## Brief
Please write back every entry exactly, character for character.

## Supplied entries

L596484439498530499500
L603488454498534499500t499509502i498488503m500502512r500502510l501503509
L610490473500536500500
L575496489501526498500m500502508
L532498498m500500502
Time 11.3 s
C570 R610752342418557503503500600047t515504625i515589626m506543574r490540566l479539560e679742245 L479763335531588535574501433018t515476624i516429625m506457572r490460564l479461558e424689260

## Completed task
L596484439498530499500
L603488454498534499500t499509502i498488503m500502512r500502510l501503509
L610490473500536500500
L575496489501526498500m500502508
L532498498m500500502
Time 11.3 s
C570 R610752342418557503503500600047t515504625i515589626m506543574r490540566l479539560e679742245 L479763335531588535574501433018t515476624i516429625m506457572r490460564l479461558e424689260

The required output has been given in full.